Di terminal Pamekasan bis tidak berhenti lama, hanya beberapa menit menaikan penumpang, melaju lagi ke arah Sampang. Saya tuntaskan rasa kantuk dengan sesekali tertidur dan terbangun ketika bis melewati lobang jalan. Sekitar pukul 16.00 bis memasuki terminal Sampang. Saya bersiap turun dan makan siang di terminal di bakso Goyang Lidah . Semangkuk bakso, sepotong lontong dan segelas es jeruk.

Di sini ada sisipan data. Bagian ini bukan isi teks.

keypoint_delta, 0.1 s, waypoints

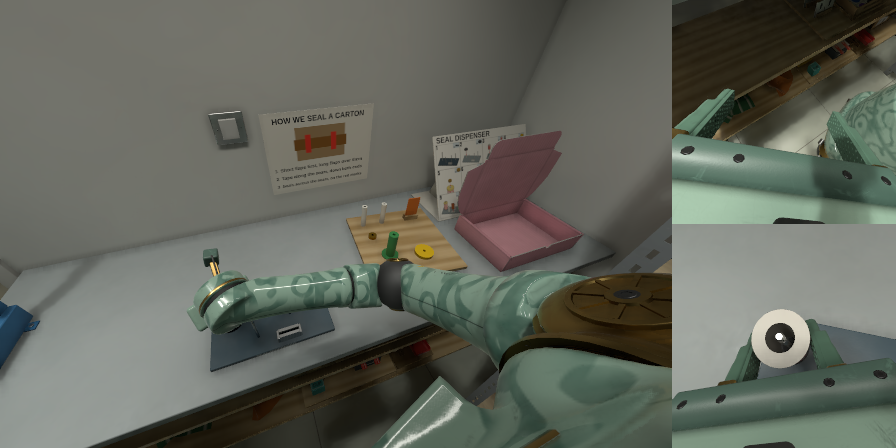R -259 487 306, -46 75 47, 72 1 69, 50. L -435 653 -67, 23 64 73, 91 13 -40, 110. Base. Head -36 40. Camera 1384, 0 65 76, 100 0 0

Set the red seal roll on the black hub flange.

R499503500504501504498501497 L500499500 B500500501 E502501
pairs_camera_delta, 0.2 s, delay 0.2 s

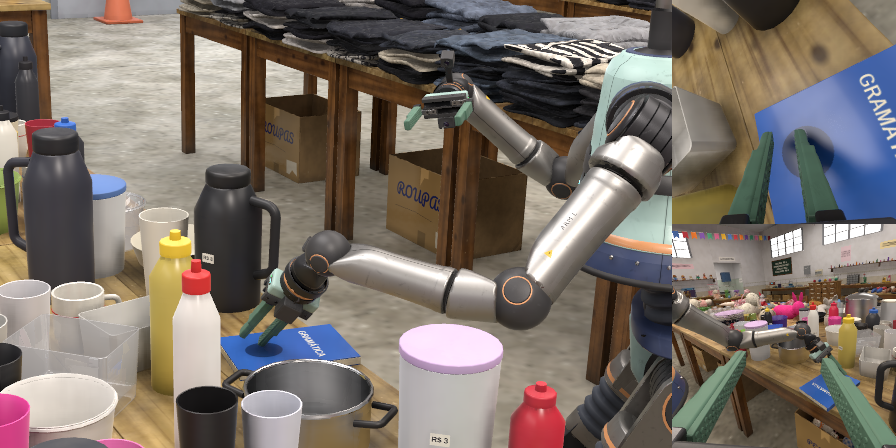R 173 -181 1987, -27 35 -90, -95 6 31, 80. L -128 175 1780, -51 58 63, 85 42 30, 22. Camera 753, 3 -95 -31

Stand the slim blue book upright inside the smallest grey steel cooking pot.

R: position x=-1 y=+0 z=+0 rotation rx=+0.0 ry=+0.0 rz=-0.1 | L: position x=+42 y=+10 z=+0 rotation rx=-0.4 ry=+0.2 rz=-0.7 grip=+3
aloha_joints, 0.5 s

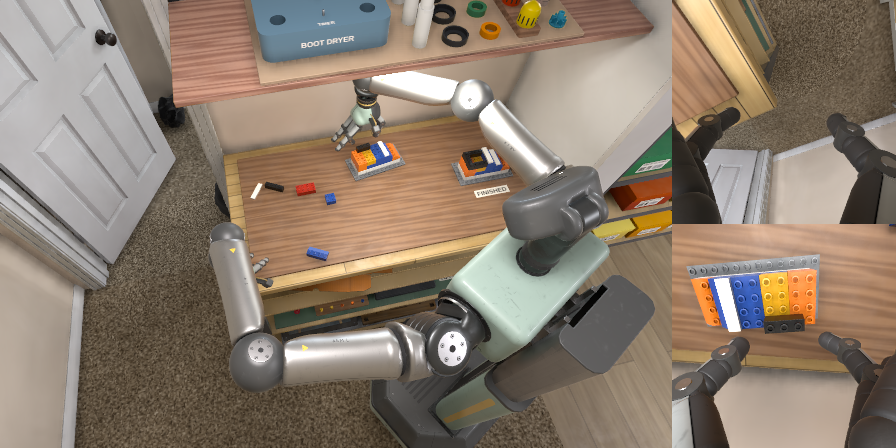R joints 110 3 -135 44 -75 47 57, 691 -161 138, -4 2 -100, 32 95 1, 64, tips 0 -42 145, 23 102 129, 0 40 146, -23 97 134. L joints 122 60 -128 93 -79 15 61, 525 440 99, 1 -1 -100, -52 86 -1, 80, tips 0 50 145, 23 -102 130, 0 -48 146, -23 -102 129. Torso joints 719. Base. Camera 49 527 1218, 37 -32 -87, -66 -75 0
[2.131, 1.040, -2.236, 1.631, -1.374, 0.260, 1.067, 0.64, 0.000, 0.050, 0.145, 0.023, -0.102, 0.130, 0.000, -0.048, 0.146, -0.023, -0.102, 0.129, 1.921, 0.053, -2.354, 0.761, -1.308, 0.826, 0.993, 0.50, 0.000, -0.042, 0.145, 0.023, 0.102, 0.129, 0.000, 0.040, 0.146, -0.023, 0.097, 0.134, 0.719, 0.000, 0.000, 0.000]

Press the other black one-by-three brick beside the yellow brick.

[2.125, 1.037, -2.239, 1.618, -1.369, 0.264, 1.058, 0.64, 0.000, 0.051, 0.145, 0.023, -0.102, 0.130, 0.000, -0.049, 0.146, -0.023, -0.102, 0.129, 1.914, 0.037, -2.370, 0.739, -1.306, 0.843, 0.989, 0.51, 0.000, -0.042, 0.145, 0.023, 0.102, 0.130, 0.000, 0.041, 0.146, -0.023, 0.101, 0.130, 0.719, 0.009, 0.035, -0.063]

Saya berjalan keluar terminal ke arah selatan menuju ke jembatan Glugur menunggu angkutan umum  jurusan Omben. Baru bersandar dipagar jembatan ,mobil jazz warna ungu menepi dan membukakan jendela.
“Omben,Pak?!” ajaknya
Saya bingung, karena saya tahu ini bukan mobil angkutan umum. Jendela dibuka dan pengemudinya dengan ramah mengjak saya naik.
“Ayo Pak temani, saya sendirian biar ada yang bisa diajak ngobrol. Dia membukakan pintu. Saya masuk dan dia membuka pembicaraan bahwa apabila berkendara sendirian dia sering mengajak orang lain yang searah tujuan.  Ternyata pengendara ini orang sangat menyenangkan.Bebrapamenit kemudian pembivcaraan menjadi akrab karena kebetulan dia bertugas sebagai penyalur adana bantuan dana dari Kemneterian Pendidikan dan Kebudayaan untuk komunitas seni budaya yang ada di Jawa Timur.
Dahiburahman dipanggil Dahib, begitu dia memperkenalkan diri. Tak terasa perjalanan sampai dipetigaan  jalan menuju karang penang dan kekanan ke arah Omben. Saya minta ijin untuk turun dan Mas Dahib melanjutkkan ke arah utara ke desa Talamba.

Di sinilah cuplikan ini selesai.